第13話 これから三人で暮らす新家




 そうやってルークに案内された新居は、メインストリートからやや外れて十六半刻ほど歩いたところにある、新築の一軒家だ。


「素敵な一軒家ね!」


 大きさは当然、庶民の小宅である以上、マゼッティ伯爵家のカントリーハウスの1/10もない小さな二階建てだ。

 だがうろこ屋根に煙突を備え、ガラス張りの窓を備えた戸建てはこじんまりしているものの、センスの良さが端々から窺えるたたずまいだ。


「気に入って貰えて良かったよ。森では個人宅だとこれが精一杯だからね」


 赤い塗料ペンキの発色も真新しいうろこ屋根に、仮漆ニスの透明な光沢と独特の匂いが僅かに香る。

 小さいながらも手を抜いていない、良く纏まった仕上がりでセラフィータはここが一発で気に入ってしまった。
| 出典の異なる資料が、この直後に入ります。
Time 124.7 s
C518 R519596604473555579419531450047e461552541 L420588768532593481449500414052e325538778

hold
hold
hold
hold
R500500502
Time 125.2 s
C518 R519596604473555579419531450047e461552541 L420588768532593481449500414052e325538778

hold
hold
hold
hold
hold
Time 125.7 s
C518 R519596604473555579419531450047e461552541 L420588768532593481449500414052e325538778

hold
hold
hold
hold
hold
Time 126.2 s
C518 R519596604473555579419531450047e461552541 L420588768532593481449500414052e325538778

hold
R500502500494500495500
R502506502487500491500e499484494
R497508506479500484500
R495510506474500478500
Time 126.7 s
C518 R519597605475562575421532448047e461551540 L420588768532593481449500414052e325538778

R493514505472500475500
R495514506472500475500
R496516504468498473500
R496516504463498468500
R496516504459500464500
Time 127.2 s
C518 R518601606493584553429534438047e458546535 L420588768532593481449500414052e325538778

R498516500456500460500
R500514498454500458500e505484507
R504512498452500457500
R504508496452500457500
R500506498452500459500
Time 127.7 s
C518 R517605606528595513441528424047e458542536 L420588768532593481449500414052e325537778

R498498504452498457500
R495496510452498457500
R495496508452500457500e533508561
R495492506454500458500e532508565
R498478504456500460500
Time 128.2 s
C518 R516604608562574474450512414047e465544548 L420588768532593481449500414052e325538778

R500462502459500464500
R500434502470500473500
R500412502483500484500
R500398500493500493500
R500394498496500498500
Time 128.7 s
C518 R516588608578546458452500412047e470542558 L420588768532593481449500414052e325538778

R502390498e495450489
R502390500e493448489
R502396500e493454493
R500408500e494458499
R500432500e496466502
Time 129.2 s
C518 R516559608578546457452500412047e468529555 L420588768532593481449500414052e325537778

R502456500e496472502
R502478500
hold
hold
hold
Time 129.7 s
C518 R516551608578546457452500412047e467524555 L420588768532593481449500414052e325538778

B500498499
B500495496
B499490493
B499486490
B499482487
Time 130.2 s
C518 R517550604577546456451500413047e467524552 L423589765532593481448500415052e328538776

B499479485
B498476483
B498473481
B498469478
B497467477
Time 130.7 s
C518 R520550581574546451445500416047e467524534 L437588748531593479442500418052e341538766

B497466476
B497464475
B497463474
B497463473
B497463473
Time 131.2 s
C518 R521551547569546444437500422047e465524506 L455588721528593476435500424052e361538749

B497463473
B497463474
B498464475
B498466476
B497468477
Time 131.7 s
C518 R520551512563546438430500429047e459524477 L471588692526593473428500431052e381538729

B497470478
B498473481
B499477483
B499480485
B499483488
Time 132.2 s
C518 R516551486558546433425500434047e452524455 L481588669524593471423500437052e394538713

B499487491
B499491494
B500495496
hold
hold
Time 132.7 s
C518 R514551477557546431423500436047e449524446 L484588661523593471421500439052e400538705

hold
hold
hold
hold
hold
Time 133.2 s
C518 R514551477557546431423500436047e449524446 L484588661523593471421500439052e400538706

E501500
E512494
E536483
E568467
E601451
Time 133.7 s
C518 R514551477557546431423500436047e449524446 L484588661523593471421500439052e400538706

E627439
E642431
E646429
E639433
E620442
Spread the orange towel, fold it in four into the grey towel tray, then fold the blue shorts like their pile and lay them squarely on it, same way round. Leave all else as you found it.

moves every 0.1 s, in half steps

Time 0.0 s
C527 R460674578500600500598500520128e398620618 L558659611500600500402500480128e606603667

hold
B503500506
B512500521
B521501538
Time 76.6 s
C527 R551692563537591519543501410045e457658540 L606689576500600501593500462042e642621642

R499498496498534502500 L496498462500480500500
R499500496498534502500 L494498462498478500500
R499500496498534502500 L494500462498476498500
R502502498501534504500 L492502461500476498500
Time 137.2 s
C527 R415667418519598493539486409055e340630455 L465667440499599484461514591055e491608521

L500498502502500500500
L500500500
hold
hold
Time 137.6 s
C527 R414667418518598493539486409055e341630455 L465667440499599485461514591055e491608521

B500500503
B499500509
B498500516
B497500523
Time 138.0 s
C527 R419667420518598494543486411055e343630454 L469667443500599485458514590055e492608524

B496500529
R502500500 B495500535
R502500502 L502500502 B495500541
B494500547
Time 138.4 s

「でもさ、貴族のお嬢様からすれば流石に小さい、とは思うよね?」

「学院を卒業する頃には皆これぐらいの生活に逆に慣れるくらいよ」


 本を質せば貴族とは騎族であり、聖王と共に人類未制圧領域を奪還して回った戦士の末裔だ。それを忘れないよう、学院での生活は華美になりすぎないようある程度贅沢が抑えられる。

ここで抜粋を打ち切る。